Super foods and quality supplements offer an excellent source of nutrients. Here are my 10 personal favourites:
1. Chia seeds. Chia seeds are one of the best foods on the planet. The Tarahumara, an indigenous people of the Sierra Madres in Mexico who are famed for being able to run long distances have used this food for centuries. Chew them like gum, add them to your salads or put them in your smoothie or in a glass of water. They are an excellent source of protein, healthy fats and carbs.
2. Spirulina and chlorella. Spirulina and chlorella are mother nature’s multi-vitamin. Taken daily in an adequate dose will insure that you are replenishing your stores of amino acids, minerals, vitamins and enzymes,detoxing your body and taking in high quality nutrients.
3. Calcium & magnesium. The body uses calcium every time a muscle contracts It then needs magnesium so that the muscles can relax. This is especially true of the heart. Insufficient magnesium is a contributor to irregular heart beat. Here are my favourite magnesium and calcium products:
4. Cardioflex is another favourite supplement is a product called Cardioflex: Cardioflex is an excellent supplement for heart health. It contains 16 vital nutrients such as Co Q10, vitamin E, vitamin D, vitamin C, selenium, magnesium and bioflavanoids among others. It is great for pre and post workouts. Put it in your water and take it during heavy exercise to keep your energy levels up.

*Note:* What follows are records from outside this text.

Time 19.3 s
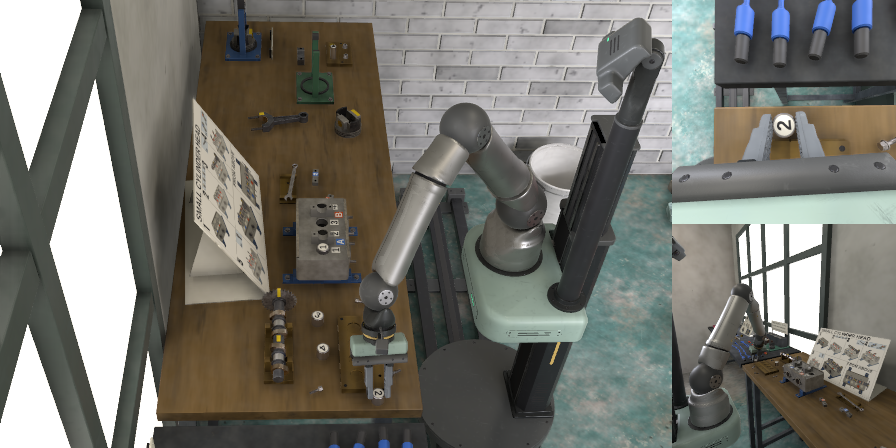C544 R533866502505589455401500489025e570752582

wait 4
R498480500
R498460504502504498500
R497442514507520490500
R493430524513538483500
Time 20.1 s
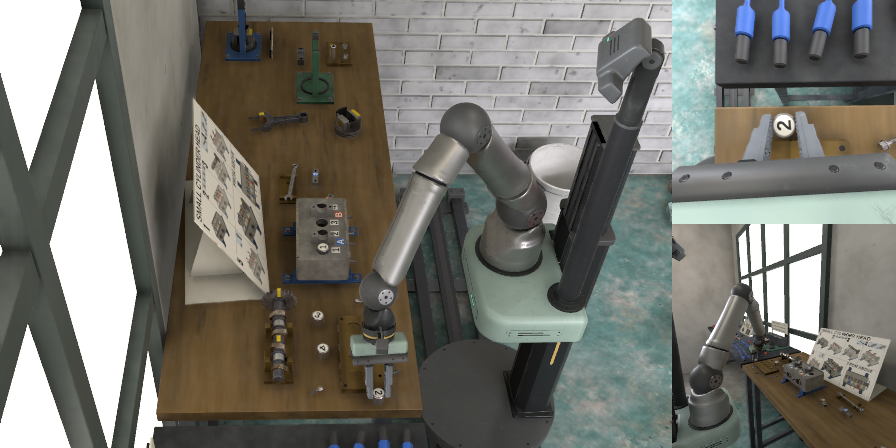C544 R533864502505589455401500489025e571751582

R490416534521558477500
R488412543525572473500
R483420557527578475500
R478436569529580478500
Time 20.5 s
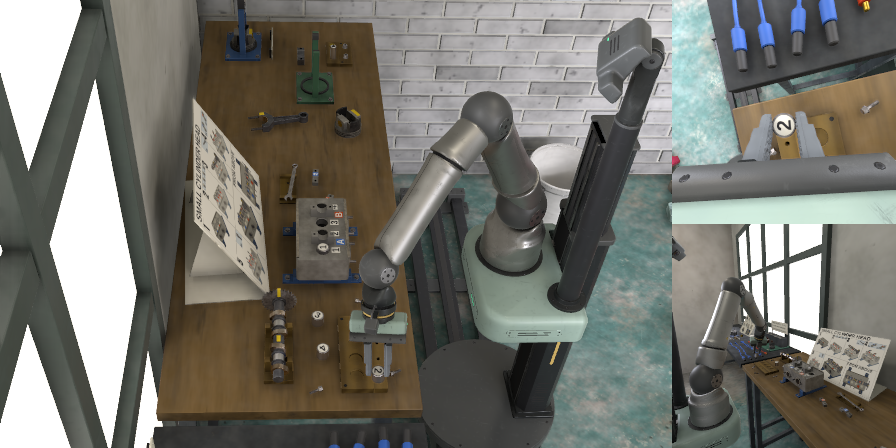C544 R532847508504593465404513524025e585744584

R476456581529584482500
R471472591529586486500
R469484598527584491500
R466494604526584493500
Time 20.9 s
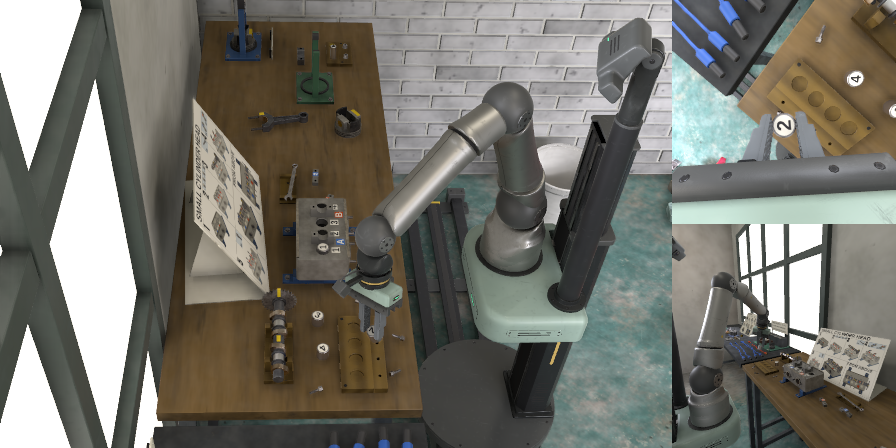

Alfalfa is a great source of minerals and chlorophyll but its greatest asset is its ability to assist in alkalizing our body. Exercise causes our body to become more acidic. An acidic body ph is a precursor to the deterioration of our health. Our body rigorously guards against acidity by taking calcium from our bones. In order to avoid this problem, drink plenty of alkaline water and take alfalfa.
Check out the specials page on our web site. They are on sale this month.
In conclusion, good health is no accident. It requires that we obey the laws of nature. There is no shortcut to getting and maintaining a healthy body but it is more than worth the effort. The rewards a healthy body offers far outweigh the investment in time and money to achieve this.
May the year 2016 be the year of the healthy heart and body for you!